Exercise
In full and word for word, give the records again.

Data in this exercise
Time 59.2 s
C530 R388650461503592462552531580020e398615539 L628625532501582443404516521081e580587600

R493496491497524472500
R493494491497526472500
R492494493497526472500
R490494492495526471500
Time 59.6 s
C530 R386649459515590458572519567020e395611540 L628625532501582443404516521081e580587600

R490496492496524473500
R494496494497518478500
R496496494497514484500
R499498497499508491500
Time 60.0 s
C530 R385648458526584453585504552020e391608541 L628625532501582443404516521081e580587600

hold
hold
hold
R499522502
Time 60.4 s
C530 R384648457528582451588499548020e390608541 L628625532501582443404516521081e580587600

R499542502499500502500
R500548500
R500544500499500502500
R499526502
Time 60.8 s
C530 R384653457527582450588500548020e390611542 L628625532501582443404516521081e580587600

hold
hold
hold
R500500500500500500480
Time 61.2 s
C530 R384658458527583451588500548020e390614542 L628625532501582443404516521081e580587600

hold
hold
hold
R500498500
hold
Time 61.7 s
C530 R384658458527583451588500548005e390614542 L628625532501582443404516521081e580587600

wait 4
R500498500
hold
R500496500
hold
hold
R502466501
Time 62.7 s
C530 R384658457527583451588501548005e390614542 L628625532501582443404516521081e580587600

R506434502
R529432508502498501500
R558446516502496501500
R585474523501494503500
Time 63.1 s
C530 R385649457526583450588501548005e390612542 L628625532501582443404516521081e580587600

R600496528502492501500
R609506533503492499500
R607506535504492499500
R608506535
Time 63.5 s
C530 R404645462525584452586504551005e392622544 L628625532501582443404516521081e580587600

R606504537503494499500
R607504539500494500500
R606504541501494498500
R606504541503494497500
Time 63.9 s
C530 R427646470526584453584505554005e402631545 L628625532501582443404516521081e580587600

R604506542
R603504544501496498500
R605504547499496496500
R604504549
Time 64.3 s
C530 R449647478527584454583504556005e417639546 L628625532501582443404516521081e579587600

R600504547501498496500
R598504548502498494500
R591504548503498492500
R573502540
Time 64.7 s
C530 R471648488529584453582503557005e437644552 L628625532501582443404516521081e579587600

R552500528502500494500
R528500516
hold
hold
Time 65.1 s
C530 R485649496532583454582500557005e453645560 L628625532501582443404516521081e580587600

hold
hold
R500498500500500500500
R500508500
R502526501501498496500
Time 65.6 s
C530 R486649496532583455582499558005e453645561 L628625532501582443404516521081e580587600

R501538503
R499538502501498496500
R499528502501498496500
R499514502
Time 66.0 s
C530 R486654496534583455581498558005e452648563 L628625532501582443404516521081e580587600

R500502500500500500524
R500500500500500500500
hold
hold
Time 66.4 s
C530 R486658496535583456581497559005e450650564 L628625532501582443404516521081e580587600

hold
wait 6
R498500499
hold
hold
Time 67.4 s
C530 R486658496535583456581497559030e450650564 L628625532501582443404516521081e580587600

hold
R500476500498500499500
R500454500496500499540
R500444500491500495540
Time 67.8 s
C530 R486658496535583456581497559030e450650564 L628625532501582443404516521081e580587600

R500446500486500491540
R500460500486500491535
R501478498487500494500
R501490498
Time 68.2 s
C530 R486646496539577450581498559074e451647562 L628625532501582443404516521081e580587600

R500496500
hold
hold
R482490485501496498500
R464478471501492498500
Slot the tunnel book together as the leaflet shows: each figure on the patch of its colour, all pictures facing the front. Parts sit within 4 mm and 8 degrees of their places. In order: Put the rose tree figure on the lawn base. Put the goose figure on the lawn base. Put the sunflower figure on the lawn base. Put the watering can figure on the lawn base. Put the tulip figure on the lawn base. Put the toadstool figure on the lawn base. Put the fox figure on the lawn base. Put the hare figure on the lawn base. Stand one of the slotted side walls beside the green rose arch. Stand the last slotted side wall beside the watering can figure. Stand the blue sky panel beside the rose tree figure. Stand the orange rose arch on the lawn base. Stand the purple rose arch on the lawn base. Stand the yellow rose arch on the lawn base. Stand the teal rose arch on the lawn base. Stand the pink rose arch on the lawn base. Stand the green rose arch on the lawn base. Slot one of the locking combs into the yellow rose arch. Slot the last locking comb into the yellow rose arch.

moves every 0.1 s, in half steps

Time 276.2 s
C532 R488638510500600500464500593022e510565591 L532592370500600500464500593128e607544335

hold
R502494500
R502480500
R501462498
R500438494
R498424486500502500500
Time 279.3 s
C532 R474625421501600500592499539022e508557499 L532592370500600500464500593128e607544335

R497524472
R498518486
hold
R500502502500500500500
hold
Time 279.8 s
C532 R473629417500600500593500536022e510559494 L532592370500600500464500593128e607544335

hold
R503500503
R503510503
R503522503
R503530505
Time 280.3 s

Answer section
Time 59.2 s
C530 R388650461503592462552531580020e398615539 L628625532501582443404516521081e580587600

R493496491497524472500
R493494491497526472500
R492494493497526472500
R490494492495526471500
Time 59.6 s
C530 R386649459515590458572519567020e395611540 L628625532501582443404516521081e580587600

R490496492496524473500
R494496494497518478500
R496496494497514484500
R499498497499508491500
Time 60.0 s
C530 R385648458526584453585504552020e391608541 L628625532501582443404516521081e580587600

hold
hold
hold
R499522502
Time 60.4 s
C530 R384648457528582451588499548020e390608541 L628625532501582443404516521081e580587600

R499542502499500502500
R500548500
R500544500499500502500
R499526502
Time 60.8 s
C530 R384653457527582450588500548020e390611542 L628625532501582443404516521081e580587600

hold
hold
hold
R500500500500500500480
Time 61.2 s
C530 R384658458527583451588500548020e390614542 L628625532501582443404516521081e580587600

hold
hold
hold
R500498500
hold
Time 61.7 s
C530 R384658458527583451588500548005e390614542 L628625532501582443404516521081e580587600

wait 4
R500498500
hold
R500496500
hold
hold
R502466501
Time 62.7 s
C530 R384658457527583451588501548005e390614542 L628625532501582443404516521081e580587600

R506434502
R529432508502498501500
R558446516502496501500
R585474523501494503500
Time 63.1 s
C530 R385649457526583450588501548005e390612542 L628625532501582443404516521081e580587600

R600496528502492501500
R609506533503492499500
R607506535504492499500
R608506535
Time 63.5 s
C530 R404645462525584452586504551005e392622544 L628625532501582443404516521081e580587600

R606504537503494499500
R607504539500494500500
R606504541501494498500
R606504541503494497500
Time 63.9 s
C530 R427646470526584453584505554005e402631545 L628625532501582443404516521081e580587600

R604506542
R603504544501496498500
R605504547499496496500
R604504549
Time 64.3 s
C530 R449647478527584454583504556005e417639546 L628625532501582443404516521081e579587600

R600504547501498496500
R598504548502498494500
R591504548503498492500
R573502540
Time 64.7 s
C530 R471648488529584453582503557005e437644552 L628625532501582443404516521081e579587600

R552500528502500494500
R528500516
hold
hold
Time 65.1 s
C530 R485649496532583454582500557005e453645560 L628625532501582443404516521081e580587600

hold
hold
R500498500500500500500
R500508500
R502526501501498496500
Time 65.6 s
C530 R486649496532583455582499558005e453645561 L628625532501582443404516521081e580587600

R501538503
R499538502501498496500
R499528502501498496500
R499514502
Time 66.0 s
C530 R486654496534583455581498558005e452648563 L628625532501582443404516521081e580587600

R500502500500500500524
R500500500500500500500
hold
hold
Time 66.4 s
C530 R486658496535583456581497559005e450650564 L628625532501582443404516521081e580587600

hold
wait 6
R498500499
hold
hold
Time 67.4 s
C530 R486658496535583456581497559030e450650564 L628625532501582443404516521081e580587600

hold
R500476500498500499500
R500454500496500499540
R500444500491500495540
Time 67.8 s
C530 R486658496535583456581497559030e450650564 L628625532501582443404516521081e580587600

R500446500486500491540
R500460500486500491535
R501478498487500494500
R501490498
Time 68.2 s
C530 R486646496539577450581498559074e451647562 L628625532501582443404516521081e580587600

R500496500
hold
hold
R482490485501496498500
R464478471501492498500
Slot the tunnel book together as the leaflet shows: each figure on the patch of its colour, all pictures facing the front. Parts sit within 4 mm and 8 degrees of their places. In order: Put the rose tree figure on the lawn base. Put the goose figure on the lawn base. Put the sunflower figure on the lawn base. Put the watering can figure on the lawn base. Put the tulip figure on the lawn base. Put the toadstool figure on the lawn base. Put the fox figure on the lawn base. Put the hare figure on the lawn base. Stand one of the slotted side walls beside the green rose arch. Stand the last slotted side wall beside the watering can figure. Stand the blue sky panel beside the rose tree figure. Stand the orange rose arch on the lawn base. Stand the purple rose arch on the lawn base. Stand the yellow rose arch on the lawn base. Stand the teal rose arch on the lawn base. Stand the pink rose arch on the lawn base. Stand the green rose arch on the lawn base. Slot one of the locking combs into the yellow rose arch. Slot the last locking comb into the yellow rose arch.

moves every 0.1 s, in half steps

Time 276.2 s
C532 R488638510500600500464500593022e510565591 L532592370500600500464500593128e607544335

hold
R502494500
R502480500
R501462498
R500438494
R498424486500502500500
Time 279.3 s
C532 R474625421501600500592499539022e508557499 L532592370500600500464500593128e607544335

R497524472
R498518486
hold
R500502502500500500500
hold
Time 279.8 s
C532 R473629417500600500593500536022e510559494 L532592370500600500464500593128e607544335

hold
R503500503
R503510503
R503522503
R503530505
Time 280.3 s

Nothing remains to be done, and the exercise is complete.